8) Stopped and restarted services in the following order:
1) MSDTC Stop
2) SQL Server Stop
3) MSDTC Start
4) SQL Server Start

The stored procedure:
In a single transaction, the stored procedure compares a production table against a logging table. If a record exists in the production table that is not in the logging table, a record is inserted into logging table, and a record sent to Oracle via an INSERT INTO OPENQUERY('INSTANCE','SELECT Column1, column2, column3,... FROM SCHEMA.TABLE')
SELECT column1,column2,column FROM SQLTable

This stored procedure has worked just fine for us in test, to either the test or production Oracle boxes, but it now fails, and hangs, in production to either the test or production Oracle boxes.

Additionally, I can run the following query via Query Analyzer from our test box to both the test Oracle and production Oracle and it runs successfully (this is NOT used in our stored procedure code, but is presented here as an indication that I think there is something wrong with the settings on our production SQL box):

SELECT * FROM OPENQUERY('INSTANCE','SELECT * FROM SCHEMA.TABLE')
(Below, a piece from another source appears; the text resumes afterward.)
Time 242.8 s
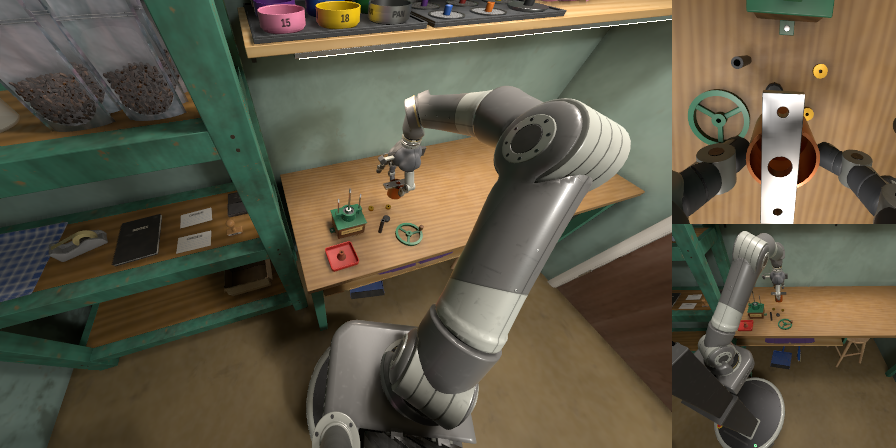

When I run this same query via Query Analyzer on our Production SQL box, to either the test Oracle or production Oracle, it hangs, and I have to kill the process, and restart the MSDTC service.
Other queries that hang are:
SELECT * FROM SERVER..SCHEMA.TABLE

Additionally, I noticed that when I used this method to kill the process I would see errors like the following in the Application Event Log on the SQL box:

The XA Transaction Manager attempted to perform recovery with the XA resource manager. The XA resource manager reported that recovery was unsuccessful. DSN = MTxOCI.Dll.

Since I figured this was an aborted transaction still residing in the MSDTC log file, I would stop the MSDTC service, delete the MSDTC log file, reset the MSDTC log, and then restart the MSDTC service in order to prevent this error from occurring.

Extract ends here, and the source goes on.